Fast forward two days, and I messaged them I was planning to head over to the house at some point that day.  The off one replies that it’s fine, however I need to be “escorted” into the house now that they have taken over.  I was told by the other that they didn’t want a hassle if anyone were to “steal” anything.  They told me they had made copies of the key, took the original, and had removed it, so i would need an escort in the house to enter it.    Really?  Funny that I hadn’t needed an escort to go in and look after the cats for weeks.  Funny that I hadn’t needed an escort to clean boxes of piss and a minefield of turds (while wearing my favorite boots, may I add!) out of the basement.  I also hadn’t needed an escort to remove 15 -20 bags of used cat litter out of the house.  Yet suddenly, here we were.  I told them I was offended by the implication and that I suddenly needed an “escort” when I had looked after the house and cats for weeks. For me, it wasn’t about getting into the house, as honestly, I couldn’t care less.  It was about the principle of the matter and being treated like I was shady.  My response of being offended must have triggered her, because I got a long response that included phrases that she had taken over and “was in charge” now, and then it took a very accusatory turn where she indicated I might have ill intentions.  I was left pretty much like this:

MrRogers

Annnnd, I told her to eff off.  To which she responded she was “calling the police” on me.  Really?  It’s a sentiment, not a crime.   Sure, it’s not my prettiest of words, but to know me is to know I have a mouth like a sailor.  So after she sent me nasty messages back and then taunted me about going in for a hysterectomy, she blocked me.  Turns out, the next day, she posts on the town page acting like she has been doing all the work all along.  That’s when people who know me, who knew all the work I had done, completely under the radar, went ballistic.  (My friends are awesome, just sayin’)  I was getting screen shots (since she blocked me I couldn’t see the original post) but what I also got was some really awesome messages from women around town, who learned I had been helping under the radar and thought it was nice.
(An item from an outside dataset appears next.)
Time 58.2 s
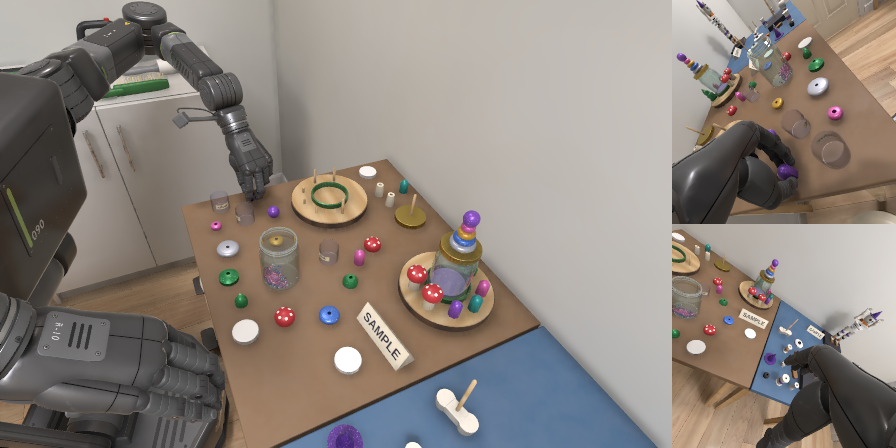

I got to meet some new people, so that was pretty cool.

Turns out, the “off” woman ended up starting a bunch of trouble on the town page and getting blocked.  Apparently she has a bit of a dark side herself.   She is now Sue’s bestie, although if I’m honest I think she has an underlying motive in all of this.  I wish Sue all the best.  Yes, she can be demanding, entitled, and she’s a little different, but I worry about what this woman’s intentions to her may be.    I still hope she is ok and will be alright.  I miss her kitties. They were sweet and gentle.

When all this went down, I had to explain to the kids a bit of what happened and that I wouldn’t be going to the house.  They had come with me a few times and had coaxed the cats out of hiding and played with them.  The cats took to them right away and vice versa.  I am not sure the cats had seen children before.  They were bummed.  They knew the work I had done, and that my message to them was to do kind things for other, to help out other people if they could, and all those good mom messages.  Their end take of the experience?  “being kind isn’t always what it’s cracked up to be”.

So…….that didn’t work out quite as planned.